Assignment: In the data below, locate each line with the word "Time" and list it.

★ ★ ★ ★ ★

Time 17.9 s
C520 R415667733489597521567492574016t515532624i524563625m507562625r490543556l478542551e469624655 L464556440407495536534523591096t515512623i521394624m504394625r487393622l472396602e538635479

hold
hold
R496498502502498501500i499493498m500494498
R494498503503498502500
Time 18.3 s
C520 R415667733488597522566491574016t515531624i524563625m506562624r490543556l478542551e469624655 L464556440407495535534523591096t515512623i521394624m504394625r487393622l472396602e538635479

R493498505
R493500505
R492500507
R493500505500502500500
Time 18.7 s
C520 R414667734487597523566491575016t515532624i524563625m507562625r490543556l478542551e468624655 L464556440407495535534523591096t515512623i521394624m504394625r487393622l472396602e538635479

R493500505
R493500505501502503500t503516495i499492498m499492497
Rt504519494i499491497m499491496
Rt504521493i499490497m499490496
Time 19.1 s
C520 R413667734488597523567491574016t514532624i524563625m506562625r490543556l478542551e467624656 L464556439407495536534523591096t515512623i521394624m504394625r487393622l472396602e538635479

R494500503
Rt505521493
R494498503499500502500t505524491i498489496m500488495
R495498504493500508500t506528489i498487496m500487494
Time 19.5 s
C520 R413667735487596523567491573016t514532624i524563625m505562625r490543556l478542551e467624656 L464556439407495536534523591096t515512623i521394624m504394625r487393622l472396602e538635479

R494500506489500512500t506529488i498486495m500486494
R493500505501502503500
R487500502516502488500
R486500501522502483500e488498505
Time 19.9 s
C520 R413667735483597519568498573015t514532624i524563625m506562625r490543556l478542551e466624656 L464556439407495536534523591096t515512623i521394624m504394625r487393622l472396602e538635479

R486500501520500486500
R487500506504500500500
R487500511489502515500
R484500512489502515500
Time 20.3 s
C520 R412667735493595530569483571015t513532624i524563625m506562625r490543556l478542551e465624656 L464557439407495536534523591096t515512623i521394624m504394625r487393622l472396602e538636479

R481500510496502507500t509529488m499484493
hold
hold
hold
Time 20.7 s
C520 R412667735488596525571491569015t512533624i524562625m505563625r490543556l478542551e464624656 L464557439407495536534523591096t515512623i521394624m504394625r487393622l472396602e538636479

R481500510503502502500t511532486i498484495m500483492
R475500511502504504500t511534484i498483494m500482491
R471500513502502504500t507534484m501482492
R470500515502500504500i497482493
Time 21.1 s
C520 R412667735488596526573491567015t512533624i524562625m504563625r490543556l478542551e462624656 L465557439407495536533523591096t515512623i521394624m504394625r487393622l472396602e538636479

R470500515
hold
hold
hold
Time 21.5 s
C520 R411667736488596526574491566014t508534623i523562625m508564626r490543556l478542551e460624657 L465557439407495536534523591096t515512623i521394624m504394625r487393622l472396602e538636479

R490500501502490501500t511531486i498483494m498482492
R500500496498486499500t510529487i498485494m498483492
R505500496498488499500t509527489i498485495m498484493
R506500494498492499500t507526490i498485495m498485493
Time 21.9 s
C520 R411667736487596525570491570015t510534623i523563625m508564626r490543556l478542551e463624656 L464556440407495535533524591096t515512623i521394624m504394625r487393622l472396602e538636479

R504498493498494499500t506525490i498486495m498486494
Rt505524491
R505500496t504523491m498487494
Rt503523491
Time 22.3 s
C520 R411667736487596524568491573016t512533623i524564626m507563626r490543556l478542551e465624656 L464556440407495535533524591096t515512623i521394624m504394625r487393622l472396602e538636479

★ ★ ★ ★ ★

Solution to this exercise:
Time 17.9 s
Time 18.3 s
Time 18.7 s
Time 19.1 s
Time 19.5 s
Time 19.9 s
Time 20.3 s
Time 20.7 s
Time 21.1 s
Time 21.5 s
Time 21.9 s
Time 22.3 s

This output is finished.